I am beaten, broken.
I have been shattered beyond repair by my peers.
I am a try hard who only wants acceptance in life.
I bleed myself dry of the characteristics I claim to have.
I am my own therapist, one who consults the world before taking her own advice so as not to upset the umpires of her social life.
I am a tag-team educator with my conscience, one who only wants the best for the world that surrounds her.
But unappreciated am I.
I have been forgotten in the land of the lost, and oh what a trecherous journey it has been.

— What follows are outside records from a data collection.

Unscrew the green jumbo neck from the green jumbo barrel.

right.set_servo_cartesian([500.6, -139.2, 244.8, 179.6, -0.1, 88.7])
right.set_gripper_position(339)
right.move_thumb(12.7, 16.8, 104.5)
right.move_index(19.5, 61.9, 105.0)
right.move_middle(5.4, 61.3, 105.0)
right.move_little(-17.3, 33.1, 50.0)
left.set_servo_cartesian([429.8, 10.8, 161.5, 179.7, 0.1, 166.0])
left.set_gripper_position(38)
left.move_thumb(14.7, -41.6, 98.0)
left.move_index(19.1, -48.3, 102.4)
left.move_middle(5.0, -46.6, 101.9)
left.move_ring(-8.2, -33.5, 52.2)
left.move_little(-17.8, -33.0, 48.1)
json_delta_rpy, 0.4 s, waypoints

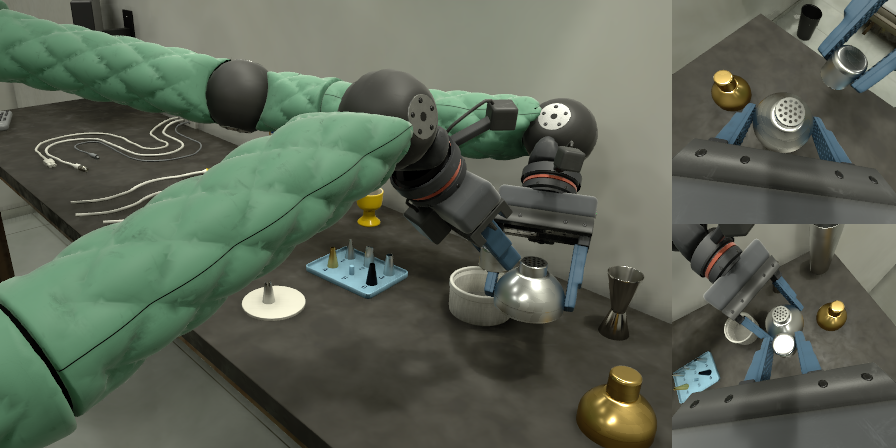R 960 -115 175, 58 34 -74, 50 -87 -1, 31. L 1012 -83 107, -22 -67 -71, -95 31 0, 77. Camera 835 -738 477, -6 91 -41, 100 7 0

If only they could see past my coat of many colors...they would be horrified.
So quiet I must stay, quiet as a mouse.
Don't speak. Don't speak. Three strikes and you're out.
I am shy. Not from instinct, but from fear of retribution by the infantry with which I surround myself.

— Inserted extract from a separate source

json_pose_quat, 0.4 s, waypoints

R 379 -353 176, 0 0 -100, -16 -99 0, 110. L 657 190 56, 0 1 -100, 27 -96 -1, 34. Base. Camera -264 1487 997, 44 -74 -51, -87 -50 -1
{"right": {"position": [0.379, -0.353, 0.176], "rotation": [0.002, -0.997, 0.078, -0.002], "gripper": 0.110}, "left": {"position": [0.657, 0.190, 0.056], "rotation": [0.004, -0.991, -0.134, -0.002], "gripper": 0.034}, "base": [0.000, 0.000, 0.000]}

I am fearful. Fearfully and wonderfully made, but I let that thought fade away alongside my confidence.
I'm a goner.
Deceived by my own thoughts, I myself am a goner.
I made it that way. Not with purpose, but through the accidental carelessness of my emotions.
Thirteen years go by and all that's left is my insecurity.
Perfection in the eyes of the world I am not, but in the eyes of myself, even less so am I.
Two years more equals an understanding of the realization of my reality, but nontheless I am me.
I sit alone as I await my destiny, and I do wish to accept it.
Though what can I do about it but wait along the riverside for a rainy day to drown out my tears.
The words are spoken to a melody and they resonate so deep within my soul.
They cut, I bleed, they penetrate so deep that my body screams from the inside out for a sweet escape.
Three years pass and I'm still me. But a better one.
I am becoming the me He meant for me to be.
I am not quite there, for the journey is long and the path is rough.
But I am on my way to victory, to overcoming my fear and releasing every inhabition.
My fear overtook me from the inside out, but no longer shall I allow that fear to reign supreme inside of me.
Who am I? Who is the real me?
I'm a girl who's trying to figure out just that.